The HPPANEL Procedure

Overview: HPPANEL Procedure

The HPPANEL procedure is a high-performance version of the PANEL procedure in SAS/ETS software. Both procedures analyze a class of linear econometric models that commonly arise when time series and cross-sectional data are combined. This type of data on time series cross-sectional bases is often referred to as panel data. Typical examples of panel data include observations over time about households, countries, firms, trade, and so on. For example, in the case of survey data about household income, the panel is created by repeatedly surveying the same households in different time periods (years).

Unlike the PANEL procedure (which can be run only on an individual workstation), the HPPANEL procedure takes advantage of a computing environment that enables it to distribute the optimization task among one or more nodes. Running on one node is called single-machine, and running on more than one node is called distributed mode. In addition, each node (whether in single-machine mode or in distributed mode) can use one or more threads to carry out the optimization on its subset of the data. When several nodes are used and each node uses several threads to carry out its part of the work, the result is a highly parallel computation that provides a dramatic gain in performance.

Note: Distributed mode requires SAS High-Performance Econometrics.

You can use the HPPANEL procedure to read and write data in distributed form and perform analyses in distributed mode or in single-machine mode. For more information about how to affect the execution mode of SAS high-performance analytical procedures, see the section Processing Modes in Chapter 3: Shared Concepts and Topics.

The HPPANEL procedure is specifically designed to operate in the high-performance distributed mode. By default, PROC HPPANEL performs computations in multiple threads.

The panel data models can be grouped into several categories that depend on the structure of the error term. The HPPANEL procedure uses the following error structures and the corresponding methods to analyze data:

one-way and two-way models
fixed-effects and random-effects models

A one-way model depends only on the cross section to which the observation belongs. A two-way model depends on both the cross section and the time period to which the observation belongs.

Apart from the possible one-way or two-way nature of the effect, the other dimension of difference between the possible specifications is the nature of the cross-sectional or time-series effect. The models are referred to as fixed-effects models if the effects are nonrandom and as random-effects models otherwise.

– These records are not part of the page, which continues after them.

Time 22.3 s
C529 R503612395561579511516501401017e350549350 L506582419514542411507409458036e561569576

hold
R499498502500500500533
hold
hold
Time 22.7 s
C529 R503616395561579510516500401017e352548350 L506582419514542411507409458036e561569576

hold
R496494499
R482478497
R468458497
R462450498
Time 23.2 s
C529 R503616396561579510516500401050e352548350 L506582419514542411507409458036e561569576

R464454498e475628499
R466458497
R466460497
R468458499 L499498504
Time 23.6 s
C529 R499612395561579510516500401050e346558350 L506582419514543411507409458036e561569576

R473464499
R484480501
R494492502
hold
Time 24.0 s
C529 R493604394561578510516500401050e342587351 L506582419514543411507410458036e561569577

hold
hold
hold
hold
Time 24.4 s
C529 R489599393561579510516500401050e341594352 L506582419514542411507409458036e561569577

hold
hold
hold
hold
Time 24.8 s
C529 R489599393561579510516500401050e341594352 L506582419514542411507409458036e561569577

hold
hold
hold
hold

If the effects are fixed, the models are essentially regression models that have dummy variables that correspond to the specified effects. For fixed-effects models, ordinary least squares (OLS) estimation is the best linear unbiased estimator. Random-effects models use a two-stage approach: In the first stage, variance components are calculated by using methods described by Fuller and Battese (1974); Wansbeek and Kapteyn (1989); Wallace and Hussain (1969); Nerlove (1971). In the second stage, variance components are used to standardize the data, and ordinary least squares (OLS) regression is performed.